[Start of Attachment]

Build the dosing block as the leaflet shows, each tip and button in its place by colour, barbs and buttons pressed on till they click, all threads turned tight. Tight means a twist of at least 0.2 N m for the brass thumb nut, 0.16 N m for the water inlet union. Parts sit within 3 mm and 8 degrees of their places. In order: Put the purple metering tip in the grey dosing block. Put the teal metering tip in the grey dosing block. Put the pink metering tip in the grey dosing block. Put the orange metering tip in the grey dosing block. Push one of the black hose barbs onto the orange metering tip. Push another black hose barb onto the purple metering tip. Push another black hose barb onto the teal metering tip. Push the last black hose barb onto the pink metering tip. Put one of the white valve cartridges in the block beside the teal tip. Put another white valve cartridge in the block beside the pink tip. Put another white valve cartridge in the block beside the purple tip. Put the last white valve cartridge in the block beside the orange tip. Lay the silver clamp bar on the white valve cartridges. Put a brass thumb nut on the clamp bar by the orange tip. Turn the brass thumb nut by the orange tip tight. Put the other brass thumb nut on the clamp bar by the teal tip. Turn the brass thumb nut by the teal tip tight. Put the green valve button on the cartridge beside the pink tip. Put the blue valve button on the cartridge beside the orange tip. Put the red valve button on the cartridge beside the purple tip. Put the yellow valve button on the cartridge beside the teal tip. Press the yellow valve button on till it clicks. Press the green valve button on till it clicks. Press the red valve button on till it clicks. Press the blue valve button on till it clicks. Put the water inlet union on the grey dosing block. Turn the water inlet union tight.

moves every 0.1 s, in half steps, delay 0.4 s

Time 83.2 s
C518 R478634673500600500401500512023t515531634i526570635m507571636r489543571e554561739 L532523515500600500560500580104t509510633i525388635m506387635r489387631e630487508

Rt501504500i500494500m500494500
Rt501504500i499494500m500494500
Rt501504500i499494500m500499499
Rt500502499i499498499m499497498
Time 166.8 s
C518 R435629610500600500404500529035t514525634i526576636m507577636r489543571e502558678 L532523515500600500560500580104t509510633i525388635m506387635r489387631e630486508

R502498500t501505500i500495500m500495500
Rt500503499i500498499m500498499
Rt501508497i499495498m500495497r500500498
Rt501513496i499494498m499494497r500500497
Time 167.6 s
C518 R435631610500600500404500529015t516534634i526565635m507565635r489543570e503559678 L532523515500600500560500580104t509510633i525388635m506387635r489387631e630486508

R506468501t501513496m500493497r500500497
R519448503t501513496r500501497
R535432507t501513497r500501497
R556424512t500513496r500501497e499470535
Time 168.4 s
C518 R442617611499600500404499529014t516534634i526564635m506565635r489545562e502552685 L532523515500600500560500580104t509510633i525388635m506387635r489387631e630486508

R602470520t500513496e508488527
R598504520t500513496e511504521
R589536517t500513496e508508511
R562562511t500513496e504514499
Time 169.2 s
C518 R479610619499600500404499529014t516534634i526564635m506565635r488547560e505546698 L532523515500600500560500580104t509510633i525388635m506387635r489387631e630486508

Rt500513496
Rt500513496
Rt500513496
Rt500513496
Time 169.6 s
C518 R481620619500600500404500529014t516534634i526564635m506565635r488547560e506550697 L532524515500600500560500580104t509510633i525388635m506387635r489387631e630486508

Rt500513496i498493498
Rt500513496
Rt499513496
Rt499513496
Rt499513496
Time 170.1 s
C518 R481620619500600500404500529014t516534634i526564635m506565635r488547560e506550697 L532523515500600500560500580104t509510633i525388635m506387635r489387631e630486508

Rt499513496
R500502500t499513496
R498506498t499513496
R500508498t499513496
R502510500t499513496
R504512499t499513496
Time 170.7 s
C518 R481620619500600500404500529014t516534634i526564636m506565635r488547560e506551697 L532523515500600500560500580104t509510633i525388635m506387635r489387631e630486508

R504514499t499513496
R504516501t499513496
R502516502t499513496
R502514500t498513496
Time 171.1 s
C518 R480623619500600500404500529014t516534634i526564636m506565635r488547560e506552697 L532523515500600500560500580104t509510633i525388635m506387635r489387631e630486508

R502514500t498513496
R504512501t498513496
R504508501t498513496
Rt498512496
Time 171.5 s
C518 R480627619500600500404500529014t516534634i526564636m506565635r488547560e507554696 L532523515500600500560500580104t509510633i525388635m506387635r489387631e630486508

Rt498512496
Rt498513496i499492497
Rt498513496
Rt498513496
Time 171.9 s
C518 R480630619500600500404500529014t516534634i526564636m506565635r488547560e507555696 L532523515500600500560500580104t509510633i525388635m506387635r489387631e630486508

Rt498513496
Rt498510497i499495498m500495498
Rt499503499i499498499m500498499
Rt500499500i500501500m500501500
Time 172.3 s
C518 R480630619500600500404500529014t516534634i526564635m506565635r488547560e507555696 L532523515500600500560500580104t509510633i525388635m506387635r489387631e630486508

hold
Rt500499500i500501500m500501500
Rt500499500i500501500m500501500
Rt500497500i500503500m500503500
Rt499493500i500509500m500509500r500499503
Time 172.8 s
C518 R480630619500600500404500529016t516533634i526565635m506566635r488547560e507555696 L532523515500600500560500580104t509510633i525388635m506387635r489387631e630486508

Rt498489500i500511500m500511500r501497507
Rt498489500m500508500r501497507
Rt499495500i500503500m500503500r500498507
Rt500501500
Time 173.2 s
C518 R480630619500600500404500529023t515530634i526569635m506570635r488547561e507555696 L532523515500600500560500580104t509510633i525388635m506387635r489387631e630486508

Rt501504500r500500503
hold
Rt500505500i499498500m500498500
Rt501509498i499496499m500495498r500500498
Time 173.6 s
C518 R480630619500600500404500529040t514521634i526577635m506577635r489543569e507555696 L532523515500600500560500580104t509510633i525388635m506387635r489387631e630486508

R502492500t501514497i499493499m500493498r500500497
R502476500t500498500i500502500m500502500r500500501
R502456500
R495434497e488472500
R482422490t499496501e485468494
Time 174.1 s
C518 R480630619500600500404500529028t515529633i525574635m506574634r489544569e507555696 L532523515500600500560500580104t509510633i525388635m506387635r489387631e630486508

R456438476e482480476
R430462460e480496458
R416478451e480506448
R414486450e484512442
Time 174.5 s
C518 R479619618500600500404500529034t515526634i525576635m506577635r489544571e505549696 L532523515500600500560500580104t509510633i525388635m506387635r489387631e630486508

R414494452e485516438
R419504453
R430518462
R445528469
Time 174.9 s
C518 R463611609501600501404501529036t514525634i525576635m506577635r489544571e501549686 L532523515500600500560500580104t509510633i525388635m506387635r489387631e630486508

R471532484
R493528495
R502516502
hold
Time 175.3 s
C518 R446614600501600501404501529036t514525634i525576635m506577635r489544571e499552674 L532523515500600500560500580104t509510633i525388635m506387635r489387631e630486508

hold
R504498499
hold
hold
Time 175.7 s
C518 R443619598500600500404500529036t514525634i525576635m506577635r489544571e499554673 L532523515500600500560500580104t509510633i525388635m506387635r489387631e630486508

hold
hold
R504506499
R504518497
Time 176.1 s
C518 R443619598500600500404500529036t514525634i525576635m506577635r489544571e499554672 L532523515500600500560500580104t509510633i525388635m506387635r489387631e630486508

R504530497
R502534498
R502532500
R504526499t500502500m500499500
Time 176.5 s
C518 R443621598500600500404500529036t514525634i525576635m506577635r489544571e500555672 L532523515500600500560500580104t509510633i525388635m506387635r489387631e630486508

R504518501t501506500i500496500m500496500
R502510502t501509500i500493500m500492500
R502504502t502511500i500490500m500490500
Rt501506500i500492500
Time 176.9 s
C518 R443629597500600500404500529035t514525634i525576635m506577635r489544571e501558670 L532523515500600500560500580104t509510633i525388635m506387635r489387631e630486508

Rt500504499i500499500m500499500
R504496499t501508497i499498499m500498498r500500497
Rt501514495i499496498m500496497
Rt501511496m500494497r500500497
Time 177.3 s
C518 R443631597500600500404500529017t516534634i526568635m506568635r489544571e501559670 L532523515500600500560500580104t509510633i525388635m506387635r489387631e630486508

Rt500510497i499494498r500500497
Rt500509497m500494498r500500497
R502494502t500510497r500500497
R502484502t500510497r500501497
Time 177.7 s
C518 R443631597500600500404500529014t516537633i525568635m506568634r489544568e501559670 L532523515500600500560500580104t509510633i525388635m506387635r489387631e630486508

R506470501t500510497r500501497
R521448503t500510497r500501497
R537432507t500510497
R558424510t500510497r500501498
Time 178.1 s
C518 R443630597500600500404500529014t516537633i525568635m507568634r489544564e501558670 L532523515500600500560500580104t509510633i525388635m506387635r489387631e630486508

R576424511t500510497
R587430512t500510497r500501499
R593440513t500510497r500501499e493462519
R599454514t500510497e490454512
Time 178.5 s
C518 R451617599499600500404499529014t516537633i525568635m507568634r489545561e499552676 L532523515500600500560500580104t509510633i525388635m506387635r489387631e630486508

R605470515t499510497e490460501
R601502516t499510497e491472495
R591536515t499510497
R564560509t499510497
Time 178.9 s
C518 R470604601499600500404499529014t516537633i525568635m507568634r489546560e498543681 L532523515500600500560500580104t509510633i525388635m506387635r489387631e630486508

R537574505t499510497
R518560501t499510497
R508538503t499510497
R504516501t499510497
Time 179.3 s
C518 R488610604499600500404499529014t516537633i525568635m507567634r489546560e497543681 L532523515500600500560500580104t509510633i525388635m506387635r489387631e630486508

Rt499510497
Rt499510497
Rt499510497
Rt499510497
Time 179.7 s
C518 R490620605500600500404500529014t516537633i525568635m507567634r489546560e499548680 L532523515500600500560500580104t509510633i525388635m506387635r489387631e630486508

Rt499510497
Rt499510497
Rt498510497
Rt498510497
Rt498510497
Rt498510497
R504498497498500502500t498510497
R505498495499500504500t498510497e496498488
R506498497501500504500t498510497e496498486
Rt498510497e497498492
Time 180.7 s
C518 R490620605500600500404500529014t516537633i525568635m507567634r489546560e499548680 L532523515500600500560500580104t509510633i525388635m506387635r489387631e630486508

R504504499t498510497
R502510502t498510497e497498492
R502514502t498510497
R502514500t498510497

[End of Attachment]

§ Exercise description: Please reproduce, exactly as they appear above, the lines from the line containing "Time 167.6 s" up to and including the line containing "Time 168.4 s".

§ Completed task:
Time 167.6 s
C518 R435631610500600500404500529015t516534634i526565635m507565635r489543570e503559678 L532523515500600500560500580104t509510633i525388635m506387635r489387631e630486508

R506468501t501513496m500493497r500500497
R519448503t501513496r500501497
R535432507t501513497r500501497
R556424512t500513496r500501497e499470535
Time 168.4 s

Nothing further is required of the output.